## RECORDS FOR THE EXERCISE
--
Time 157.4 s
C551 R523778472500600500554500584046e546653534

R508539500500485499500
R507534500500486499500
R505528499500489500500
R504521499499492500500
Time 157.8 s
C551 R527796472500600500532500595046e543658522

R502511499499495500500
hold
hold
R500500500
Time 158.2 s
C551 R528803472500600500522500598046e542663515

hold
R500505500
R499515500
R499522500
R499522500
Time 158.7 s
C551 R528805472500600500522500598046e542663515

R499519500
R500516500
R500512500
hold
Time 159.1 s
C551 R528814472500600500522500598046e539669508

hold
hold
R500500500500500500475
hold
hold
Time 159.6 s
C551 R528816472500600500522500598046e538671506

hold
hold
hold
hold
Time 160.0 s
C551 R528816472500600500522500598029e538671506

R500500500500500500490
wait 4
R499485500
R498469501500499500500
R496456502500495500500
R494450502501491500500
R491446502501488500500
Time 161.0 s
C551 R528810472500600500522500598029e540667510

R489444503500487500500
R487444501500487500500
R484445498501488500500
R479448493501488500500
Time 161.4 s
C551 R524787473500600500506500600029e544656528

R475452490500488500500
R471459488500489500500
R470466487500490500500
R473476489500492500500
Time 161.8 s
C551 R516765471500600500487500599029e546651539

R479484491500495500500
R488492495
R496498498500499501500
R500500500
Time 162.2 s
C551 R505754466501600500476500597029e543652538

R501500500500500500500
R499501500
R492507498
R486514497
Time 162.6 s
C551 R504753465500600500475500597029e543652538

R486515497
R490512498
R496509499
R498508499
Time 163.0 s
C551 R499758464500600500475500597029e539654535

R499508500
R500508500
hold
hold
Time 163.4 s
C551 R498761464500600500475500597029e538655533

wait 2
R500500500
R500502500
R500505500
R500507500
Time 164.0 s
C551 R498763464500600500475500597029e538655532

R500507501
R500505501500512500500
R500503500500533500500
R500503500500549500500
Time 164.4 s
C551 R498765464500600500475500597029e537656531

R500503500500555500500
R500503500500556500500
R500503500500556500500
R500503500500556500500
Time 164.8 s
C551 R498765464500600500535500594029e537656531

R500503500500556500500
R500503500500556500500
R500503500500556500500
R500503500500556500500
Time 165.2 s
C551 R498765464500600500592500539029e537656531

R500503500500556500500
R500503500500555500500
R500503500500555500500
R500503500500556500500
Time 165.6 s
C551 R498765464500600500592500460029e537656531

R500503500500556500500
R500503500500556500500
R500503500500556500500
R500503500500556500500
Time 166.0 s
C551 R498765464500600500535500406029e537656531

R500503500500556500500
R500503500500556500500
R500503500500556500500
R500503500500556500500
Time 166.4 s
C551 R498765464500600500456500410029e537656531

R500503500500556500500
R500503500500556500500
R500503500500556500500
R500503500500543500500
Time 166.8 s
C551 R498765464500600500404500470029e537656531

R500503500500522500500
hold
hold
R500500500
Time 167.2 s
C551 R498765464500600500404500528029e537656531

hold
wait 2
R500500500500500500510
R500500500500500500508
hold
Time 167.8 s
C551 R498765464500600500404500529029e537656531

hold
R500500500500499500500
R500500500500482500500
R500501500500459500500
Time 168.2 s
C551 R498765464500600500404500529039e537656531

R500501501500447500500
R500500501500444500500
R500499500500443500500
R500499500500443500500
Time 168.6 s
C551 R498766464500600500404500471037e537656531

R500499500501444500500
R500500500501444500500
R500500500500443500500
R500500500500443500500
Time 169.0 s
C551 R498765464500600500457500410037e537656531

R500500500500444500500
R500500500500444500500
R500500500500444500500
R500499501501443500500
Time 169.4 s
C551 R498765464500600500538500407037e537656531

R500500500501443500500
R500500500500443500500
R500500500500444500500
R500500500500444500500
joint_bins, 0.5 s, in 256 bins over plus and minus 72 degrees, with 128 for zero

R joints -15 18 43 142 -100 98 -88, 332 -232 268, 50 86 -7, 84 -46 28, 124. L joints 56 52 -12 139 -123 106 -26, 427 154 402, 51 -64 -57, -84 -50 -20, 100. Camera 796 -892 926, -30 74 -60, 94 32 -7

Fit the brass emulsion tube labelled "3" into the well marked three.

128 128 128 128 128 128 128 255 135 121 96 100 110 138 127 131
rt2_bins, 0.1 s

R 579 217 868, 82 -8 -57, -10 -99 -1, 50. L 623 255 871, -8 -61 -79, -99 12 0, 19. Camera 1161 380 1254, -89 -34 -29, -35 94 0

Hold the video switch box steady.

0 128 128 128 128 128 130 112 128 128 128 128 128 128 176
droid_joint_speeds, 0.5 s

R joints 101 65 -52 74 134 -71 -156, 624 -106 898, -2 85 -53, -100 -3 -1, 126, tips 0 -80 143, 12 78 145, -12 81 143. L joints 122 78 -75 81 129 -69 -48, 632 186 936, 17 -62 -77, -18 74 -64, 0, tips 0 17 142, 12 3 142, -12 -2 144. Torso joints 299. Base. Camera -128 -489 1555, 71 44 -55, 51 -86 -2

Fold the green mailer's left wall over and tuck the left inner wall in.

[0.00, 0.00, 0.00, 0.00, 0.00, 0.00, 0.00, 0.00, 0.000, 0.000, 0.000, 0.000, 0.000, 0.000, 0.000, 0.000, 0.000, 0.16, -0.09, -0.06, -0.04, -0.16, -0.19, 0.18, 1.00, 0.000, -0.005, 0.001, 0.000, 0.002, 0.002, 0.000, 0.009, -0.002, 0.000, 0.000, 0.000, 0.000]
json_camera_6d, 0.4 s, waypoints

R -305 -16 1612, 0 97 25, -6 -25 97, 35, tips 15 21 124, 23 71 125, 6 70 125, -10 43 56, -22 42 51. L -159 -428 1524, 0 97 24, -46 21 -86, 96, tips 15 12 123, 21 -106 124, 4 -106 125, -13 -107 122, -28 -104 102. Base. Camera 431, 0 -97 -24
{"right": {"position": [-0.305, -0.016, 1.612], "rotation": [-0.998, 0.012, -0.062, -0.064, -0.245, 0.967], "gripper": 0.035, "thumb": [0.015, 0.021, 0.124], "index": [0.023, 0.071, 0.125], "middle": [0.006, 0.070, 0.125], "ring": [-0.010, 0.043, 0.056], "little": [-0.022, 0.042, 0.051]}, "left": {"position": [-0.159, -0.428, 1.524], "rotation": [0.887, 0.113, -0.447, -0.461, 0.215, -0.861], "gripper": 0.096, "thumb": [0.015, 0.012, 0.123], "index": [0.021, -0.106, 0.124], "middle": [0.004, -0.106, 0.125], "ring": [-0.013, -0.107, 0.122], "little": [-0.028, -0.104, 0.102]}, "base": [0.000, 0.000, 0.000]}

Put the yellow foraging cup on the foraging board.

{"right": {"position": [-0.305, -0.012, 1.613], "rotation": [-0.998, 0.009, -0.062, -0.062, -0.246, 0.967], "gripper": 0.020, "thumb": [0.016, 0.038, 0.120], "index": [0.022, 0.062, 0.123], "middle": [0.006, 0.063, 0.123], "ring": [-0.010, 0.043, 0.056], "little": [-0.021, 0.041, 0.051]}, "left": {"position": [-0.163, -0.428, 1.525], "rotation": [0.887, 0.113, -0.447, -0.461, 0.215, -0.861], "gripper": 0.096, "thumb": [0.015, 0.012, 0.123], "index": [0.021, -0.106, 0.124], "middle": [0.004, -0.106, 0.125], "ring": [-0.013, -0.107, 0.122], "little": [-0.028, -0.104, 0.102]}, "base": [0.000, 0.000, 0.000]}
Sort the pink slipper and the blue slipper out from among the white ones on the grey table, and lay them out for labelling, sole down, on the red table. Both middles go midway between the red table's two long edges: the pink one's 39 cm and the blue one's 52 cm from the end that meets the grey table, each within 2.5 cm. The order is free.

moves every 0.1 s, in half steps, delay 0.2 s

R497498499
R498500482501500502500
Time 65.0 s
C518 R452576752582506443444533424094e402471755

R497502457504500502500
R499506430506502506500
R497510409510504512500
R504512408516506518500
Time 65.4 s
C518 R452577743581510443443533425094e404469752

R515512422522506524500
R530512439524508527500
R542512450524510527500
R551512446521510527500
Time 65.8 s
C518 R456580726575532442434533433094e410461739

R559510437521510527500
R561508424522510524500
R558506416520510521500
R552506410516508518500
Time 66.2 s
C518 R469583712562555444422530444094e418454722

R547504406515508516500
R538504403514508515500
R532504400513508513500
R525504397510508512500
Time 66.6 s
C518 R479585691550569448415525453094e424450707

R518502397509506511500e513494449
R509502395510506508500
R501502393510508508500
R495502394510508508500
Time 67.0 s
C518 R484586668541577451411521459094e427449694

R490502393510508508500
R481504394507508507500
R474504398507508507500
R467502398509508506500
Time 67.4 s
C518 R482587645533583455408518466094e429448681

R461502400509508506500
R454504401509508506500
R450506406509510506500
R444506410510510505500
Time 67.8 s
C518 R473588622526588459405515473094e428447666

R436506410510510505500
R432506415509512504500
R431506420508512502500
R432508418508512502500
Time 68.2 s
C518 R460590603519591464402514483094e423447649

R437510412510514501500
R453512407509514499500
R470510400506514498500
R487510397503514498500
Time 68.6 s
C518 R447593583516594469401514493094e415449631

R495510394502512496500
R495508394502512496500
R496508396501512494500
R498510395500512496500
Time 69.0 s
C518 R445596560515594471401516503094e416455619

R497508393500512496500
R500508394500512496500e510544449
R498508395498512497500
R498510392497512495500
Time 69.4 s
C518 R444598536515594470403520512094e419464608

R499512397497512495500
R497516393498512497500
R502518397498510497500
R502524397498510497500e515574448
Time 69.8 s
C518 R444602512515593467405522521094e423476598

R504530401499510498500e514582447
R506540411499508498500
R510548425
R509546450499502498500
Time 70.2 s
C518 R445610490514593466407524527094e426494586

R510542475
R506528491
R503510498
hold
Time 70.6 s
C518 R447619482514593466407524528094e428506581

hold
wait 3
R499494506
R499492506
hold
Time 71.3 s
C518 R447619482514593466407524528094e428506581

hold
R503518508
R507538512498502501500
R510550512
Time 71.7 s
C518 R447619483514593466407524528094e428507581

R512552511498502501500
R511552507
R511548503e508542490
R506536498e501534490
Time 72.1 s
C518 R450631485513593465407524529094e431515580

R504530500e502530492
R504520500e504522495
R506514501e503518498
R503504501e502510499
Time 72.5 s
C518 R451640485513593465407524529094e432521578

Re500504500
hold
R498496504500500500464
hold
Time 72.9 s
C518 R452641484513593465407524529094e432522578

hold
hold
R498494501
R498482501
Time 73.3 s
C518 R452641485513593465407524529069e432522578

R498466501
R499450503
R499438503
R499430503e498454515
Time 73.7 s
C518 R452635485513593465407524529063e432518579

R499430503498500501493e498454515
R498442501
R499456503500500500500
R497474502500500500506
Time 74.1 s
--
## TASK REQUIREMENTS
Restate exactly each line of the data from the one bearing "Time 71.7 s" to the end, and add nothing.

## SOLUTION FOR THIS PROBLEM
Time 71.7 s
C518 R447619483514593466407524528094e428507581

R512552511498502501500
R511552507
R511548503e508542490
R506536498e501534490
Time 72.1 s
C518 R450631485513593465407524529094e431515580

R504530500e502530492
R504520500e504522495
R506514501e503518498
R503504501e502510499
Time 72.5 s
C518 R451640485513593465407524529094e432521578

Re500504500
hold
R498496504500500500464
hold
Time 72.9 s
C518 R452641484513593465407524529094e432522578

hold
hold
R498494501
R498482501
Time 73.3 s
C518 R452641485513593465407524529069e432522578

R498466501
R499450503
R499438503
R499430503e498454515
Time 73.7 s
C518 R452635485513593465407524529063e432518579

R499430503498500501493e498454515
R498442501
R499456503500500500500
R497474502500500500506
Time 74.1 s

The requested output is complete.